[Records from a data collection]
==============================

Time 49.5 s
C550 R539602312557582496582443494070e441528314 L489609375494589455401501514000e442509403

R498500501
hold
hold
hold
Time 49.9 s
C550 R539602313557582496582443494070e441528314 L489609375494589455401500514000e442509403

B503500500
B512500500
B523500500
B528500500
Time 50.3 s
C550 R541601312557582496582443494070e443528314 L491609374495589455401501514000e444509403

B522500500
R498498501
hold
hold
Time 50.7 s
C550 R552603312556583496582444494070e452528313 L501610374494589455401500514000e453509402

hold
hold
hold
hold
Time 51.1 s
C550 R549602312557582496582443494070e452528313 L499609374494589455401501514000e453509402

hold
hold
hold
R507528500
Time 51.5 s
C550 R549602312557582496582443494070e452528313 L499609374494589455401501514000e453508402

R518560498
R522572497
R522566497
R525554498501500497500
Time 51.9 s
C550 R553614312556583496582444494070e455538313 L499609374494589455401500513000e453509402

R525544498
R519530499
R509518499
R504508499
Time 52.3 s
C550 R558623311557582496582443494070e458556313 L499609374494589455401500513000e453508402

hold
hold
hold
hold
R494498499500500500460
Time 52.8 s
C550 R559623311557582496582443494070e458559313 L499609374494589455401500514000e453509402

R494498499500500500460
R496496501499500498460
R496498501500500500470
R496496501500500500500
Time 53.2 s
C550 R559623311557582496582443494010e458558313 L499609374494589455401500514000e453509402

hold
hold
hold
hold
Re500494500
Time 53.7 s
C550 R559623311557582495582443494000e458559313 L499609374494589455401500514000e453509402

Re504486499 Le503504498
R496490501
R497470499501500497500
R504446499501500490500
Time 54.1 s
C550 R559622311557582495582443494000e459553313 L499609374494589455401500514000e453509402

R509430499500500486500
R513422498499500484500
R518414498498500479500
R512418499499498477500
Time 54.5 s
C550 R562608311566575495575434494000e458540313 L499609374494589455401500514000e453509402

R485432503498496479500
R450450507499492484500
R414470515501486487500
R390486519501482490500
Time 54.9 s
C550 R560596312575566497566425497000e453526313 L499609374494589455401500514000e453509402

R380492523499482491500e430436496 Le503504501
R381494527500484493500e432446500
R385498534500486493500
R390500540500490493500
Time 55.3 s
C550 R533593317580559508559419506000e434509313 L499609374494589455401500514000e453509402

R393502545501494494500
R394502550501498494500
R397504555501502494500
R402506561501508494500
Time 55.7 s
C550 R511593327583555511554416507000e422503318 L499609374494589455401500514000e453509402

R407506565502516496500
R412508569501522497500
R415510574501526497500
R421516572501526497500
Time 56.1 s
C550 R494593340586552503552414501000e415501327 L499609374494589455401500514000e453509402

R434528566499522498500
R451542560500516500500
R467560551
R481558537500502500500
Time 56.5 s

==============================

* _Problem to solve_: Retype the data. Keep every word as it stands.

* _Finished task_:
Time 49.5 s
C550 R539602312557582496582443494070e441528314 L489609375494589455401501514000e442509403

R498500501
hold
hold
hold
Time 49.9 s
C550 R539602313557582496582443494070e441528314 L489609375494589455401500514000e442509403

B503500500
B512500500
B523500500
B528500500
Time 50.3 s
C550 R541601312557582496582443494070e443528314 L491609374495589455401501514000e444509403

B522500500
R498498501
hold
hold
Time 50.7 s
C550 R552603312556583496582444494070e452528313 L501610374494589455401500514000e453509402

hold
hold
hold
hold
Time 51.1 s
C550 R549602312557582496582443494070e452528313 L499609374494589455401501514000e453509402

hold
hold
hold
R507528500
Time 51.5 s
C550 R549602312557582496582443494070e452528313 L499609374494589455401501514000e453508402

R518560498
R522572497
R522566497
R525554498501500497500
Time 51.9 s
C550 R553614312556583496582444494070e455538313 L499609374494589455401500513000e453509402

R525544498
R519530499
R509518499
R504508499
Time 52.3 s
C550 R558623311557582496582443494070e458556313 L499609374494589455401500513000e453508402

hold
hold
hold
hold
R494498499500500500460
Time 52.8 s
C550 R559623311557582496582443494070e458559313 L499609374494589455401500514000e453509402

R494498499500500500460
R496496501499500498460
R496498501500500500470
R496496501500500500500
Time 53.2 s
C550 R559623311557582496582443494010e458558313 L499609374494589455401500514000e453509402

hold
hold
hold
hold
Re500494500
Time 53.7 s
C550 R559623311557582495582443494000e458559313 L499609374494589455401500514000e453509402

Re504486499 Le503504498
R496490501
R497470499501500497500
R504446499501500490500
Time 54.1 s
C550 R559622311557582495582443494000e459553313 L499609374494589455401500514000e453509402

R509430499500500486500
R513422498499500484500
R518414498498500479500
R512418499499498477500
Time 54.5 s
C550 R562608311566575495575434494000e458540313 L499609374494589455401500514000e453509402

R485432503498496479500
R450450507499492484500
R414470515501486487500
R390486519501482490500
Time 54.9 s
C550 R560596312575566497566425497000e453526313 L499609374494589455401500514000e453509402

R380492523499482491500e430436496 Le503504501
R381494527500484493500e432446500
R385498534500486493500
R390500540500490493500
Time 55.3 s
C550 R533593317580559508559419506000e434509313 L499609374494589455401500514000e453509402

R393502545501494494500
R394502550501498494500
R397504555501502494500
R402506561501508494500
Time 55.7 s
C550 R511593327583555511554416507000e422503318 L499609374494589455401500514000e453509402

R407506565502516496500
R412508569501522497500
R415510574501526497500
R421516572501526497500
Time 56.1 s
C550 R494593340586552503552414501000e415501327 L499609374494589455401500514000e453509402

R434528566499522498500
R451542560500516500500
R467560551
R481558537500502500500
Time 56.5 s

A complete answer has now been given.